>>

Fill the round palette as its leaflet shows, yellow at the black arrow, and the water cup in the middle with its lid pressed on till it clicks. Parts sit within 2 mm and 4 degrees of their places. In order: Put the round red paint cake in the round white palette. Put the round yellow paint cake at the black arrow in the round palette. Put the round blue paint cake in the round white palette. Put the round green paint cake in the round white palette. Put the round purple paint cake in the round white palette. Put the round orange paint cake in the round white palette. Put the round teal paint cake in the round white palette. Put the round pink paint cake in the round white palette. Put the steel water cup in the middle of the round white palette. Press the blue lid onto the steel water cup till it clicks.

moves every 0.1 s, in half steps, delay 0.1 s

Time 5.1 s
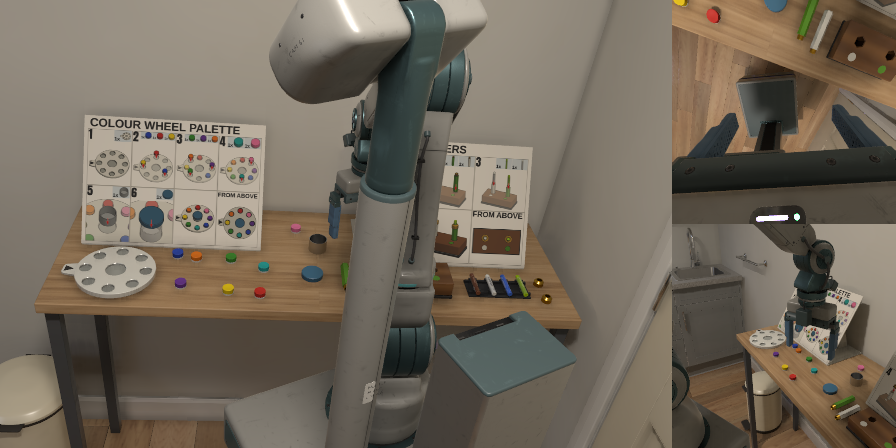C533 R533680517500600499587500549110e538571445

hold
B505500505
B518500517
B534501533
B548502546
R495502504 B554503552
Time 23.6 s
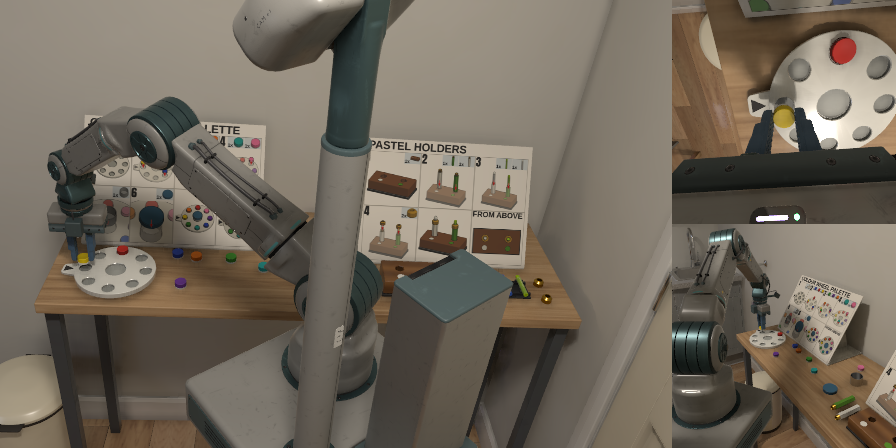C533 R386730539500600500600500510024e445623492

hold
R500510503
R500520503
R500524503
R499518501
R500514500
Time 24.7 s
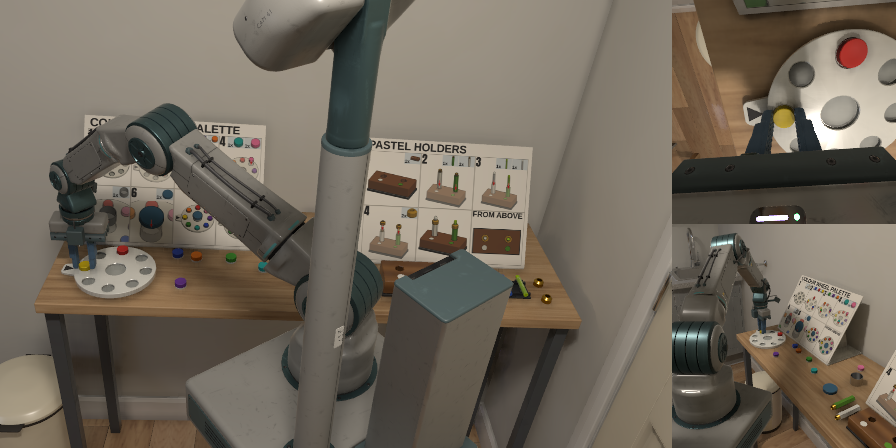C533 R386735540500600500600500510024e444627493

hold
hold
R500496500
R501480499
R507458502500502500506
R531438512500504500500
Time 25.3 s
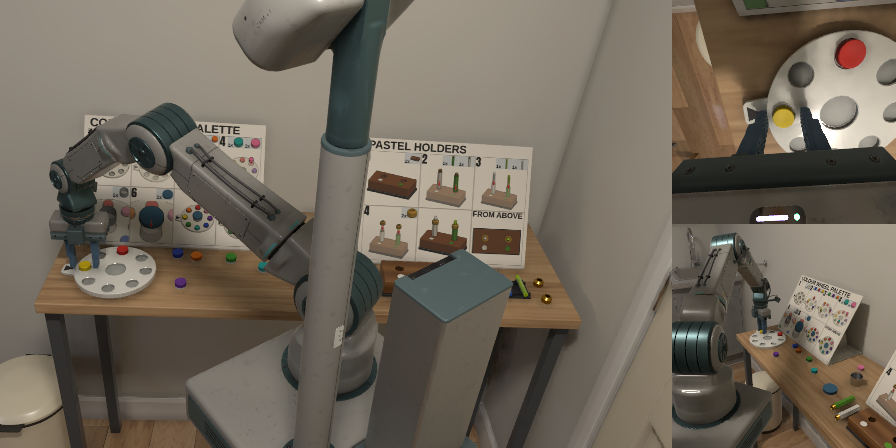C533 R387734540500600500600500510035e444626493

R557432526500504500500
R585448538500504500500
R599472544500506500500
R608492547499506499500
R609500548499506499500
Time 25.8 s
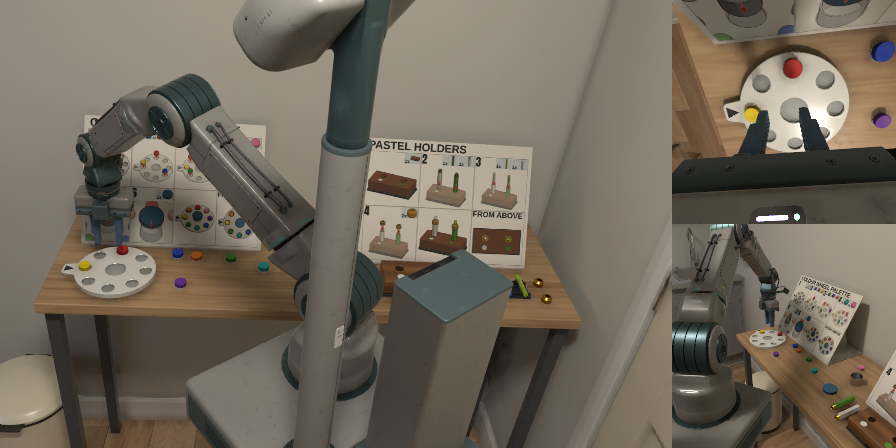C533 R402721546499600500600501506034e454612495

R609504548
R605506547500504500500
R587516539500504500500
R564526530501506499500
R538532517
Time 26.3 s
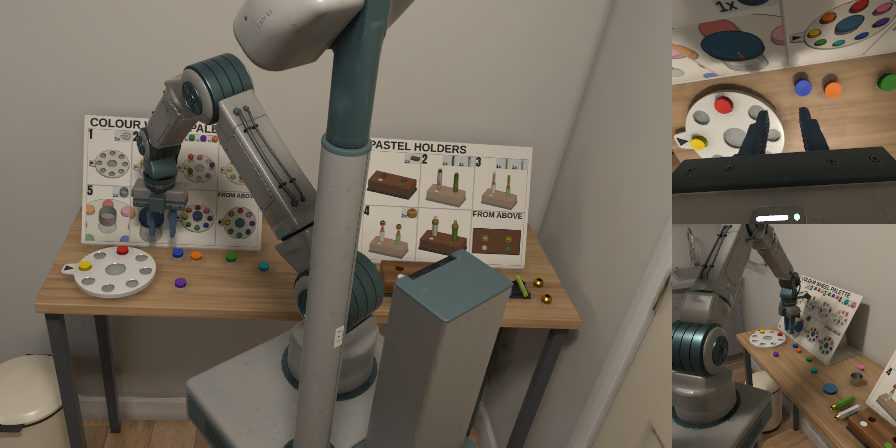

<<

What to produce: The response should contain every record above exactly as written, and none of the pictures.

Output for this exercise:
Fill the round palette as its leaflet shows, yellow at the black arrow, and the water cup in the middle with its lid pressed on till it clicks. Parts sit within 2 mm and 4 degrees of their places. In order: Put the round red paint cake in the round white palette. Put the round yellow paint cake at the black arrow in the round palette. Put the round blue paint cake in the round white palette. Put the round green paint cake in the round white palette. Put the round purple paint cake in the round white palette. Put the round orange paint cake in the round white palette. Put the round teal paint cake in the round white palette. Put the round pink paint cake in the round white palette. Put the steel water cup in the middle of the round white palette. Press the blue lid onto the steel water cup till it clicks.

moves every 0.1 s, in half steps, delay 0.1 s

Time 5.1 s
C533 R533680517500600499587500549110e538571445

hold
B505500505
B518500517
B534501533
B548502546
R495502504 B554503552
Time 23.6 s
C533 R386730539500600500600500510024e445623492

hold
R500510503
R500520503
R500524503
R499518501
R500514500
Time 24.7 s
C533 R386735540500600500600500510024e444627493

hold
hold
R500496500
R501480499
R507458502500502500506
R531438512500504500500
Time 25.3 s
C533 R387734540500600500600500510035e444626493

R557432526500504500500
R585448538500504500500
R599472544500506500500
R608492547499506499500
R609500548499506499500
Time 25.8 s
C533 R402721546499600500600501506034e454612495

R609504548
R605506547500504500500
R587516539500504500500
R564526530501506499500
R538532517
Time 26.3 s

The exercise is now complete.